Flagging non-responders: throughout the pandemic, the state has been sending out redetermination packets -- they simply haven't been disenrolling anyone. Those who have not responded become top priority for locating. The state will contact the non-respondent's MCO, which also also try to reach the enrollee. If the MCO gets new contact information, it will be shared with the state. As for those who do respond and are found eligible, they will be renewed for twelve months.

Messaging

Core messages: In the runup to the PHE, NJ FamilyCare is keeping its messages simple: 1) update your contact information (when necessary) via the hotline, and 2) be on the lookout for redetermination packets. 

Amplifiers: The state is relying in large part on community partners to reinforce these messages, via these materials:

Renewal and transitions

Informal resolution: Enrollees who engage in the renewal process and are determined ineligible are entitled to a formal hearing if they think the determination is erroneous. In the April 28 MAAC meeting, however, Jacobs emphasized that the agency is committed to resolving eligibility questions informally if at all possible. "We would like to take care of it quick and clean if there's a way to do that," Jacobs said, emphasizing both rapid response and empathy -- "showing people we care, that we are leading our program with our hearts."  A hotline similar to the one instituted for address updates would be a logical way to encourage such informal resolution.

Multiple touch points: When enrollees are slated for disenrollment (presumably because of nonresponse),  MCOs will attempt to reach them and help them avoid disenrollment. After the fact,  CMS is allowing post-disenrollment outreach, which has been forbidden until now.

Handoff: For those determined ineligible for Medicaid, NJ FamilyCare will attempt a warm handoff to the state ACA marketplace, GetCoveredNJ, which will contact the person about enrollment in the subsidized private plans available in the marketplace. Thanks to the enhanced premium subsidies established by the American Rescue Plan Act in 2021 and renewed through 2025 by the Inflation Reduction Act in August 2022, along with state supplemental subsidies provided in GetCoveredNJ, silver plans enhanced with strong Cost Sharing Reduction are available for free, or very close to free, for enrollees with incomes up to 200% of the Federal Poverty Level -- if they lack access to other affordable coverage, e.g., from an employer. 

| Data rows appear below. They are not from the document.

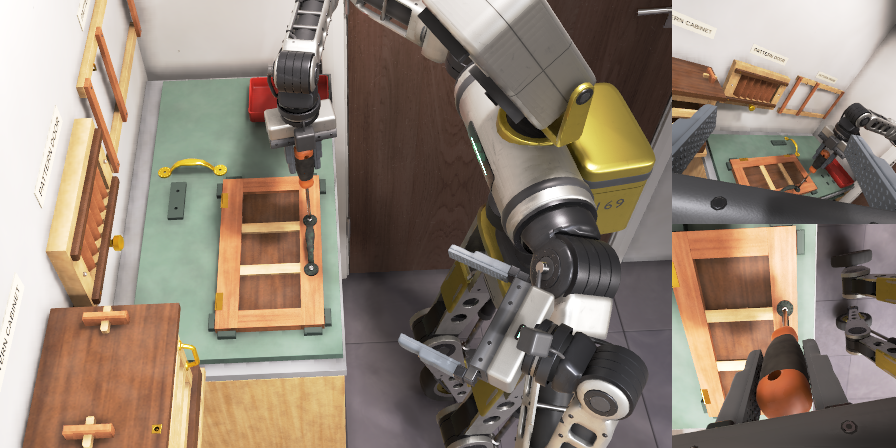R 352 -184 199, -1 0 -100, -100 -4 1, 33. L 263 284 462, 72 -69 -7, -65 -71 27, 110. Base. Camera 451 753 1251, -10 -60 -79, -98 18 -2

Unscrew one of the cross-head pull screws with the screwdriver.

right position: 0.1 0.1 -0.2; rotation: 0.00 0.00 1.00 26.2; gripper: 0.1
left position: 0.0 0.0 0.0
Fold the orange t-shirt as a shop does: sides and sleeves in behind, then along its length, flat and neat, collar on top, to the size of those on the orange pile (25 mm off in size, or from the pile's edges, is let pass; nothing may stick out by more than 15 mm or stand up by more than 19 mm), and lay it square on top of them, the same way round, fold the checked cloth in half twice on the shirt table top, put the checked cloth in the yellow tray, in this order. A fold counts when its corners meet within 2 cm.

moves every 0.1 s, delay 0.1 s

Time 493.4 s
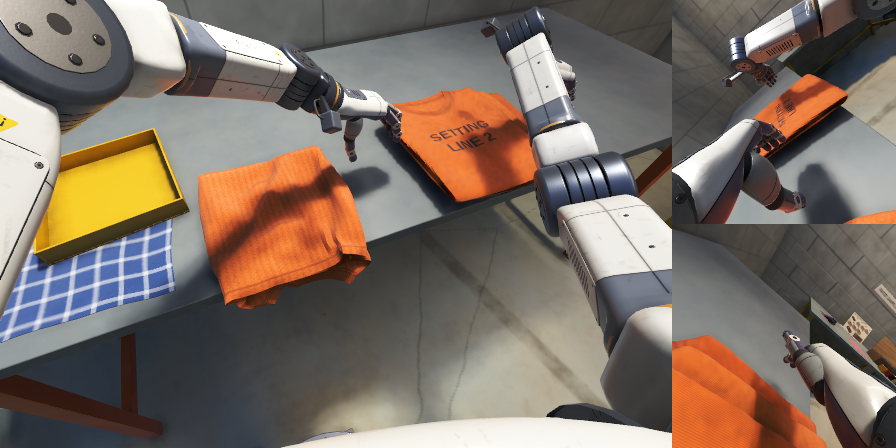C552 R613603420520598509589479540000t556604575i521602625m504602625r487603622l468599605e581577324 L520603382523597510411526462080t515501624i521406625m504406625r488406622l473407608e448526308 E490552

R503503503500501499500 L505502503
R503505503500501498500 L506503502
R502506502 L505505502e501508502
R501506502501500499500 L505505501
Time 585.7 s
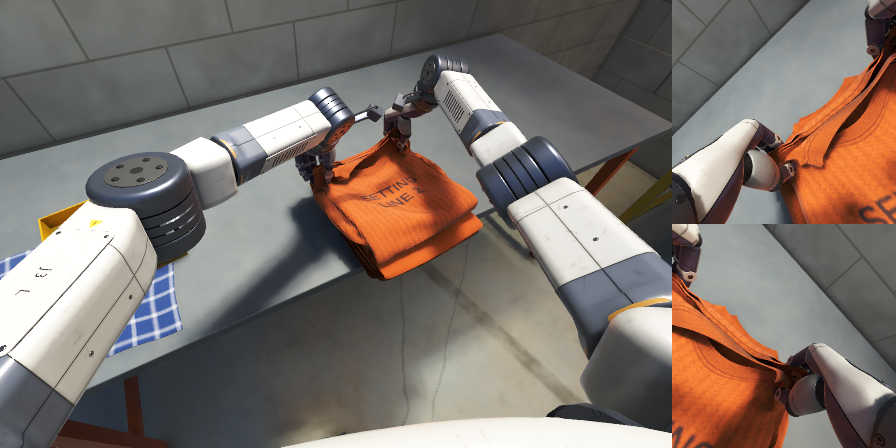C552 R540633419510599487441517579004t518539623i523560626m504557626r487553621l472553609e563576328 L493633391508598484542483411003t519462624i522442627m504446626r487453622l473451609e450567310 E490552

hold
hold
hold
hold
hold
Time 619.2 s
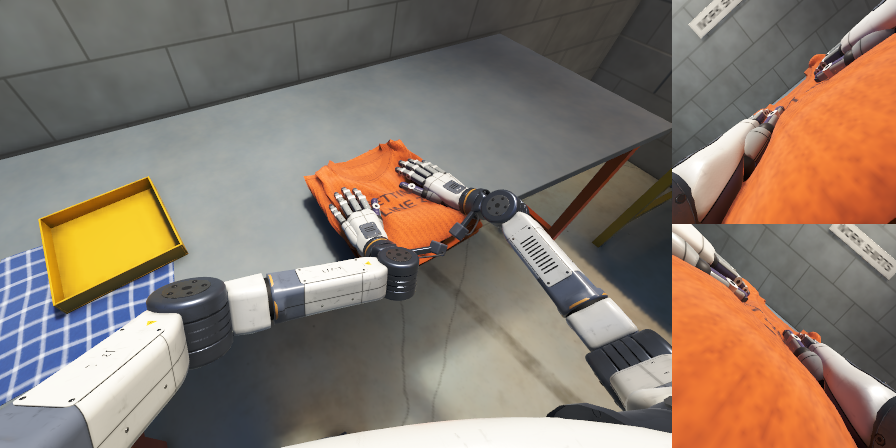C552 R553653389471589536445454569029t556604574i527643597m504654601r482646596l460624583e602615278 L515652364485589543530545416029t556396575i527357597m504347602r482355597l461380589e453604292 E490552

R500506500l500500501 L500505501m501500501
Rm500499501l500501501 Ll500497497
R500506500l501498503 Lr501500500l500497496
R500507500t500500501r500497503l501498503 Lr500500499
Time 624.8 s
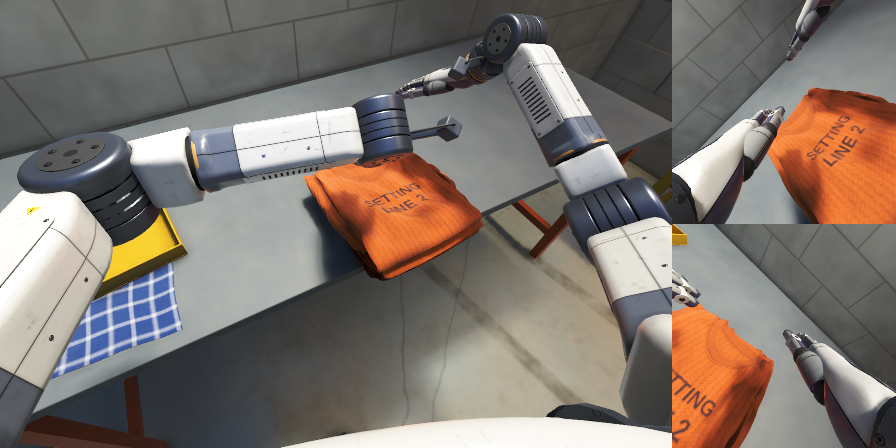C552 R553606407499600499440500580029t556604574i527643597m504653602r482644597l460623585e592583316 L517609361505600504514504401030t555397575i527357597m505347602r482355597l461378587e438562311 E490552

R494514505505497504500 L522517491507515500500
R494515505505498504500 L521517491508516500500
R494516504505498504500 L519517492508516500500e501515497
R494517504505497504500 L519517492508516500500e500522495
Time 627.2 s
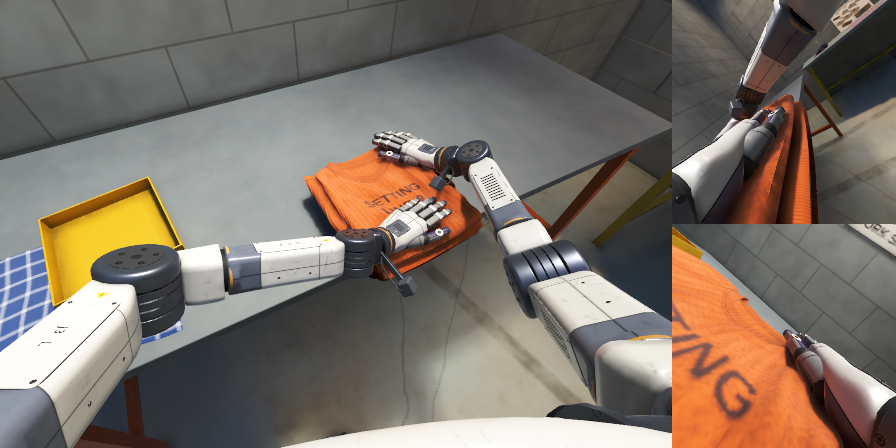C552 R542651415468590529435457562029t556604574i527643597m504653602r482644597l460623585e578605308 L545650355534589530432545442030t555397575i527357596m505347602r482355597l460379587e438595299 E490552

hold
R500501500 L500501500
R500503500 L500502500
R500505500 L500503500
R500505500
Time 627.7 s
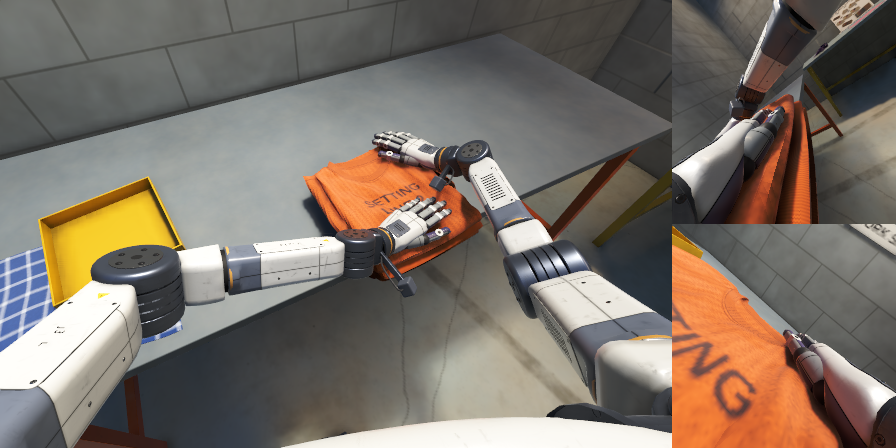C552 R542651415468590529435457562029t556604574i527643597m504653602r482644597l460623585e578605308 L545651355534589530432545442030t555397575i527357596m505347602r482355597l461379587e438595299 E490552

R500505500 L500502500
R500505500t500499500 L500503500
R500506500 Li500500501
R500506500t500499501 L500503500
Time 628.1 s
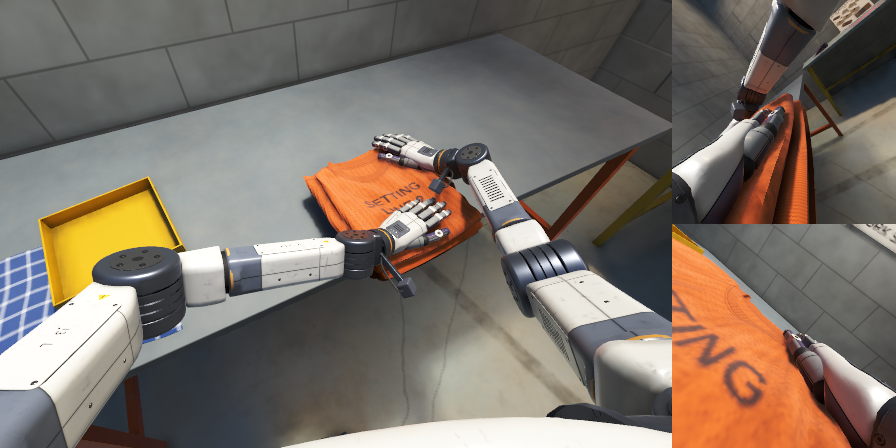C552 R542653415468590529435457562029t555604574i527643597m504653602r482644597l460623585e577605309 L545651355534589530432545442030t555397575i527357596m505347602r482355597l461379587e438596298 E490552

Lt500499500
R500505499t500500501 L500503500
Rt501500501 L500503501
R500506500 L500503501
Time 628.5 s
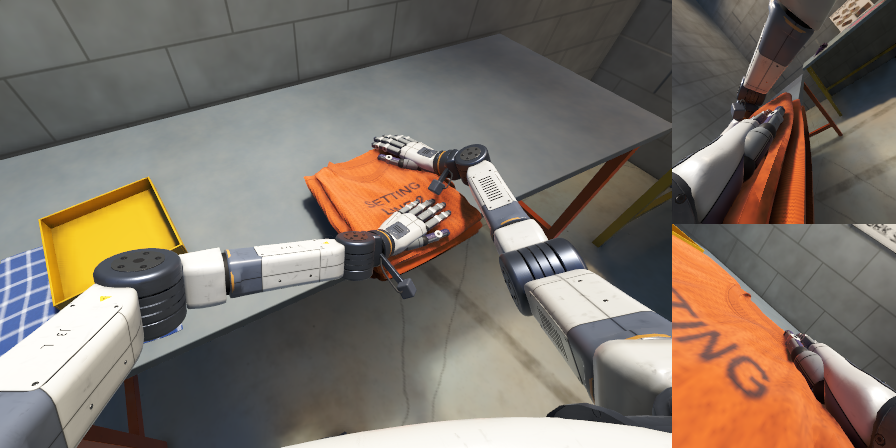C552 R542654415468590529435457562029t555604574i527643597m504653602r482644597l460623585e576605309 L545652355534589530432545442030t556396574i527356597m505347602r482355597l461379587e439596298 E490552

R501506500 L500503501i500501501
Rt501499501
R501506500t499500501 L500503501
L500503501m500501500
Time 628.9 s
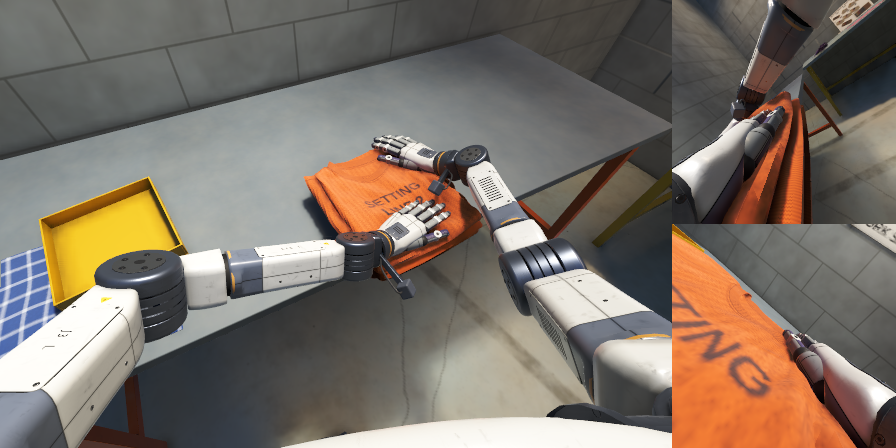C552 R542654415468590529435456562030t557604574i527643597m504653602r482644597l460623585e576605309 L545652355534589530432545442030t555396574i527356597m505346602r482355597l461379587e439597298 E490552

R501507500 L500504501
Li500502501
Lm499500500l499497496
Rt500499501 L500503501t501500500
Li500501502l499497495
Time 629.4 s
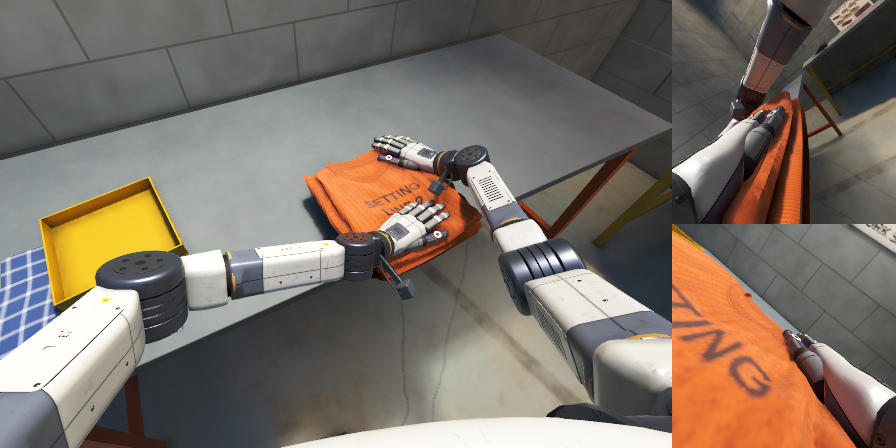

By one measure, New Jersey is out front at least in communicating its preparation for the unwinding. Georgetown University's Center for Children and Families (a research team constantly advocating for improved Medicare and CHIP access and service) have posted a 50-state unwinding tracker that monitors how many of six key documents each state has posted. New Jersey is one of ten states that have produced at least five: a public plan, a landing page, an alert (a bit buried in rolling banners) to update contact info, an FAQ, and a communication/marketing materials toolkit.

Will and capacity are two different things.  As Jacobs noted, NJ FamilyCare has had more time than expected to prepare for the end of the PHE, and the commitment to minimizing churn and an increase in the uninsured population when redeterminations restart seems wholehearted. How the actual unwinding plays out in 2023 remains to be seen.